What does the 'n' stand for. I know it says that it can be any integer, but does it represent the number of pi-bonds?

Thanks!

 

[NyCzPeter]

What does the 'n' stand for. I know it says that it can be any integer, but does it represent the number of pi-bonds?

Thanks!

N is the variable that you try to solve for. If you're using 4N+2=#pi electron, then the compound is aromatic if N turns out to be an integer. If you're using 4N=#pi electrons, and N turns out to be an integer when you solve for it, then its anti. Any others are non-aromatic which is NOT the same as antiaromatic. N stands for nothing but an number you solve to see if its an integer or not.

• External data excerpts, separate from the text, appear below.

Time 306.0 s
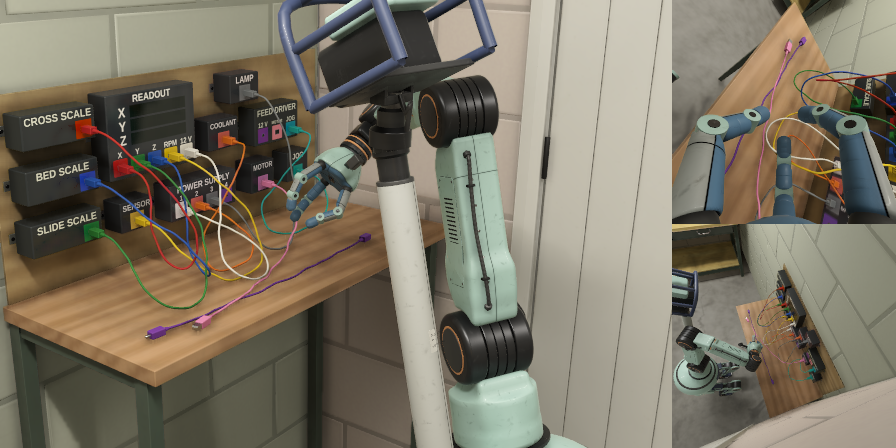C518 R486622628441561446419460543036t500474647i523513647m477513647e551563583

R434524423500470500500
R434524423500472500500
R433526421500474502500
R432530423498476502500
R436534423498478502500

Non aromatic is anything normal like cyclohexane. Aromaticity in molecules like benzene stabilizes it but antiaromaticity actually weakens the stability of the molecule.

So in order of stability
Aromatic>Non-Aromatic>Anti-Aromatic

 

[Sublimation]

If the molecule is planar and all the carbons are SP2 so that you have an empty porbital, and you find that the number of pi electrons is a multiple of 4, then u got urself a anti aromatic, however anything that isnt a multiple of 4 and all of the previous conditions are met you have a aromatic. now if you have and sp3 carbons then u got a nonaromatic.
Rules

1) look for conjugation.
2) is it continuous, in other words do all the carbons have available p-orbitals (i just make sure thay are all sp2) and remeber a heterocyclic compound with R-NH-R is planar the lone pair will be included in the ring. They usually try to get u with those.
3) Huckels rule. Multiple of 4, anti . Not a multiple of 4 Aromatic.

 

[SKation]

Huckel's rule is simply 4N + 2, where n is an integer (0, 1, 2, 3, and so on). Thus, the aromatic numbers are 2, 6, 10, and so on. Second, you need to examine the system of electrons: only closed systems qualify and they must fit one of those aromatic numbers. For example, lets say that you have cyclo-hexene and there are six conjugated pi electrons, except one carbon is sp3 hybridized and has two hydrogens hanging off of it. Although the ?number of pi electrons fits, this compound is not aromatic because it is not closed: that sp3 carbon 'breaks' the compound's aromaticity. That's a rough example, but the gist of Huckel's rule is to look for the electron magic numbers (2, 6, 10, 14, etc.) and also make sure the system is closed and conjugated.

Hey!

For Huckel's rule I understand the concept however I believe that I learned that it is used for monocylic compounds however my EK book is using it for anthracene which has 3 cyclic components? Is there a reason as to why this might be?
Thanks

 

[1Overdrive]

Hey!

For Huckel's rule I understand the concept however I believe that I learned that it is used for monocylic compounds however my EK book is using it for anthracene which has 3 cyclic components? Is there a reason as to why this might be?
Thanks

It's not a very good idea to revive a nine-year-old thread but I'll bite. Huckel's rule can be used for a polycyclic compound, so long as the system is conjugated and all the rings are planar (i.e. no ring has more than 7 (I believe it's 7, could be wrong) carbons making it up). In the case of anthracene, it is conjugated, with 7 pi bonds, meaning 14 pi electrons participate in the conjugation. 14 electrons fits the (4N + 2) criteria, because if you set N to 3, it's 4(3) + 2 = 12 + 2 = 14. So, yes, anthracene is definitely aromatic.

 

[Dotoday]

Yes. You simply count the pi electrons ( double bonds or lone pairs), then plug it into the formula to solve for n. If n comes out to be any number 0,1,2,3 and so on, then the molecule observes Huckel's rule.